Seth expands that principle to show how consciousness can create a full body illusion like that of a Star Trek transporter that sends their body to another planet. A whole host of social problems can be created by image teleportation. Being able to create a perfect duplicate of one person that is televising false information might start a rebellion or start a war.
Seth argues humans have free will and that the brain’s pre-cognition for action is not because of pre-determination of life but a delay inherent in consciousness which is gathering information before acting, just like the sprinkler story alluded to earlier. As noted earlier, to Seth, consciousness is a Bayesian process, not a predetermination of action.
The end of “Being You” addresses Ray Kurzweil’s “singularity”, “a future period during which the pace of technological change will be so rapid, its impact so deep, that human life will be irreversibly transformed. Seth expresses concern and an element of optimism. The evolution of the beast machine bodes a possible end, an adaptation, or an evolutionary change of humanity.
Seth touches on research being done on cerebral organoids, artificially grown miniature organs resembling the brain.
Presently they are being used to model the development of brain cancer to aid in its cure but how far is this from the next step in machine learning, supplemented by the implantation of cerebral organoids?

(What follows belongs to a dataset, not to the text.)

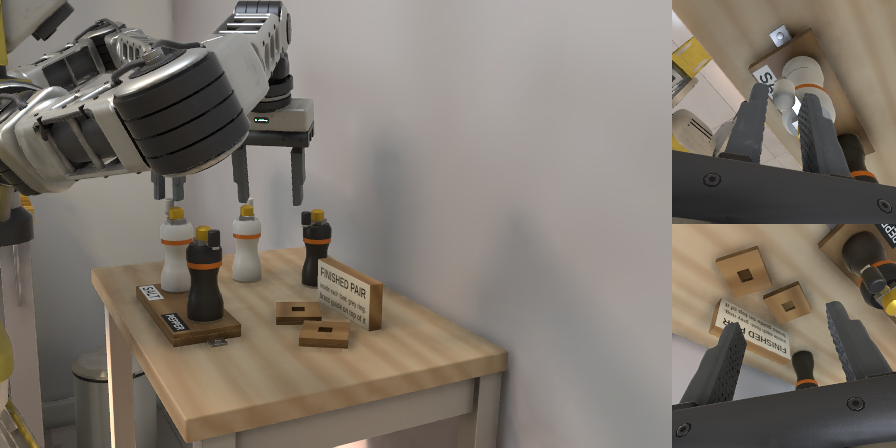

The beast machine is consciousness.
Genetics discoveries and research hold the potential for creation, manipulation, and destruction of human life. Artificial Intelligence is on the precipice of a marriage between all information in the world and sentient existence of beast machines. The beast machine will have greater potential for creation, manipulation, and destruction of life.
Human consciousness has created the agricultural age, the industrial revolution and now this technological age. Humans have nuclear weapons of mass destruction that can end our world’s human habitation. The only note of optimism is that the history of human consciousness has generally led to positive changes for humanity, i.e., longer life spans, improved economic and social conditions, and new discoveries about life and living. The world is at its next great social and economic change.